Der Magistrat der Stadt Wetzlar hat auf Antrag der CDU-Fraktion die Einführung des Freiwilligen Polizeidienstes in Wetzlar geprüft. Bereits im Jahr 2018 hatte die CDU-Fraktion im Wetzlarer Stadtparlament diesen Antrag gestellt. Damals hatte sich der Magistrat dazu zunächst sehr zurückhaltend und die SPD-Fraktion sogar eher ablehnend geäußert. Es gäbe erhebliche verfassungsrechtliche Bedenken und man verlange vom Hessischen Innenministerium eine rechtliche Klarstellung.
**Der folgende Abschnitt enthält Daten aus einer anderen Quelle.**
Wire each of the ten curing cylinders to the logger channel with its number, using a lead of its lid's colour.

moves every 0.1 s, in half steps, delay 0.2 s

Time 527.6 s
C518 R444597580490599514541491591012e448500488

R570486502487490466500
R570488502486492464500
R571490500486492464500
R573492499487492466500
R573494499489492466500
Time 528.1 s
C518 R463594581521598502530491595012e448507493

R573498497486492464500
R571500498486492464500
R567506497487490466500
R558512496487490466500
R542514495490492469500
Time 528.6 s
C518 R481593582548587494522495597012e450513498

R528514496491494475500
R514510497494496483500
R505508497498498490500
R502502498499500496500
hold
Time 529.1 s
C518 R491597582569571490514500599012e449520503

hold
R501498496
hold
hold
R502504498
Dass diese bereits seit Jahren in Form des entsprechenden Freiwilligen-Polizeidienst-Gesetzes vorlag und dieses wiederum gerade kurz zuvor im Hessischen Landtag erneut verabschiedet worden war, wurde dabei geflissentlich ignoriert.
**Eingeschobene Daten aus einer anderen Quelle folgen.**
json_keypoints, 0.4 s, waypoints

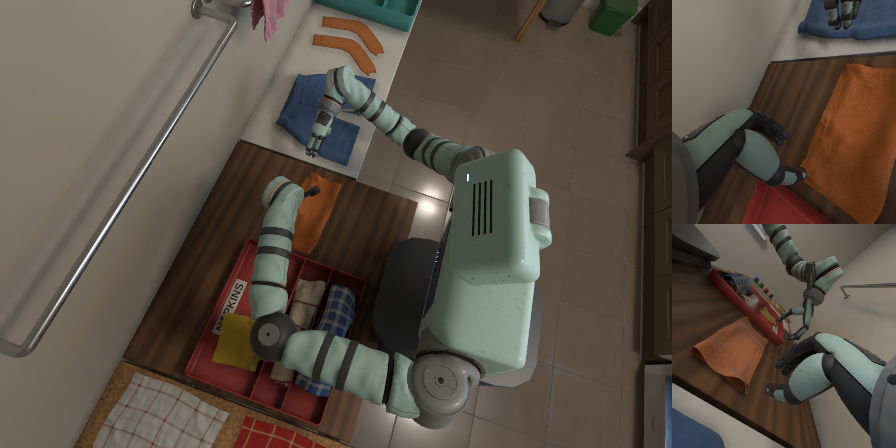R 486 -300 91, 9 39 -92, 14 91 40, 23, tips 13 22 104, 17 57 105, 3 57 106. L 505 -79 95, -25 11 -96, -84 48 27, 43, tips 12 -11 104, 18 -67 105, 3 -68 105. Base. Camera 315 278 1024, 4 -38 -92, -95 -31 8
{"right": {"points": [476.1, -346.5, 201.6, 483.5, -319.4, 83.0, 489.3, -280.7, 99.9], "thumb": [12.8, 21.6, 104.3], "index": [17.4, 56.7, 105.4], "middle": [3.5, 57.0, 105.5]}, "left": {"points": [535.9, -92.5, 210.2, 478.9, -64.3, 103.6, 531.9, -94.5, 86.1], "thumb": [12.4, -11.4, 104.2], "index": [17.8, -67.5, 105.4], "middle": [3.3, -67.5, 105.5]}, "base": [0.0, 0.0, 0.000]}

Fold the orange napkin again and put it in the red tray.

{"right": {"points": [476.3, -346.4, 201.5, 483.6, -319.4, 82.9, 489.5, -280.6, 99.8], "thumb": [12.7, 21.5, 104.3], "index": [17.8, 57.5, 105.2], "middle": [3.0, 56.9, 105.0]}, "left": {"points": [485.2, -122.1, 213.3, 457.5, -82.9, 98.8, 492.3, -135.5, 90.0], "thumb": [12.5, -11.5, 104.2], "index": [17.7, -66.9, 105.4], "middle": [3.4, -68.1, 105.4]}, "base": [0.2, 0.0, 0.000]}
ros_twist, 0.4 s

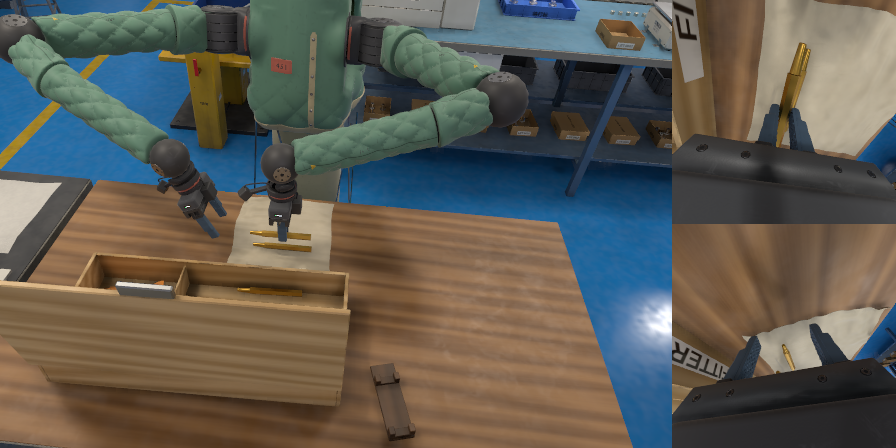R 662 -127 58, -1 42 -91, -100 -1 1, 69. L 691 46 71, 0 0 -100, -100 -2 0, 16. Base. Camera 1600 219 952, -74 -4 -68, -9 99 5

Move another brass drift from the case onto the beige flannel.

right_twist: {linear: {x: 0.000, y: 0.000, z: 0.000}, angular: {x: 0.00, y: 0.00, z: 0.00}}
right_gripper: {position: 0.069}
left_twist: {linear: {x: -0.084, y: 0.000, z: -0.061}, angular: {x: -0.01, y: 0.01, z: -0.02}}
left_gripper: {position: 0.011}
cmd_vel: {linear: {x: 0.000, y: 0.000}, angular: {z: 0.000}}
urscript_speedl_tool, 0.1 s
In der letzten Stadtverordnetensitzung musste erneut nach dem Sachstand zur Einführung des Freiwilligen Polizeidienstes nachgefragt werden, denn dieser wurde den Stadtverordneten seit geraumer Zeit nicht vorgelegt. Corona musste auch hierfür als Entschuldigung herhalten. Ordnungsdezernent Kratkey erklärte auf Nachfrage: Die Einführung des Freiwilligen Polizeidienstes werde unverändert im Rahmen des Sicherheitsprogrammes „KOMPASS“ weiterverfolgt. Der Entscheidungsvorschlag ist für das 1. Halbjahr zu erwarten. Hoffentlich!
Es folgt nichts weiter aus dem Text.